Toda regra tem sua exceção, e a regra atual entre os fashionistas nessas últimas temporadas é que Alessandro Michele, o estilista da Gucci, é o novo rei. Mas o defeito que alguns apontavam (quase que de maneira inaudível) é que Michele era bom de bordado e de imagem de moda, mas peças com novidade em si ele não trazia. O vestido, o terninho, a blusa – acrescente um laço, um brilho, uma textura, algumas (muitas) cores e pronto. Bom, esse outono-inverno 2016/17 chega pra derrubar essa teoria, logo no 1º look, com uma atrevida manga presunto no trench branco. Aquela impressão de roupas vindo diretamente do brechó mudou: elas até parecem vindas do brechó mas a modelagem, o grafite (obra do artista Trouble Andrew) ou algum outro detalhe deixam claro que não. Elas são Gucci, elas são novas, e #todasquer!
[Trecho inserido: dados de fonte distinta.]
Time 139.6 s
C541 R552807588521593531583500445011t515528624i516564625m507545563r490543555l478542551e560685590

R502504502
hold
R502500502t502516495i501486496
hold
As referências são derramadas à rodo pela passarela, a começar pela referência supercult da inspiração principal – a estrutura rizomática na teoria filosófica de Gilles Deleuze e Félix Guattari. Ui! A pedidos, o estilista simplificou um pouco a história no backstage: “O Renascimento chega ao Studio 54“. Dá pra não levar ao pé da letra: é como se os anos 70 recebessem um surto de criatividade e descoberta, de exuberância (mais ainda!) e ousadia na mistura. Da meia colorida às franjas, das megaplataformas ao ombro projetado, do excesso de babados ao jacquard, das referências ao qipao (o vestido tradicional chinês) à cobra serpenteante que já se transformou em símbolo importante no universo criativo da marca, dos outros bichos (pássaros, panteras, a coruja na bolsa Dionysus) às padronagens supersetentistas – Michele não se limita a contar apenas uma narrativa ao longo do desfile, mas entra em várias, em um discurso fragmentado que tem tudo a ver com o jeito que a gente mostra e recebe histórias hoje. E assim a marca continua segura no posto de “a novidade da vez” – enquanto o ciclo da moda, arredio e traiçoeiro, já procura um “novo cheiro de novo” nas mudanças de diretoria artística que devem acontecer em grandes marcas ao longo do ano. A ver.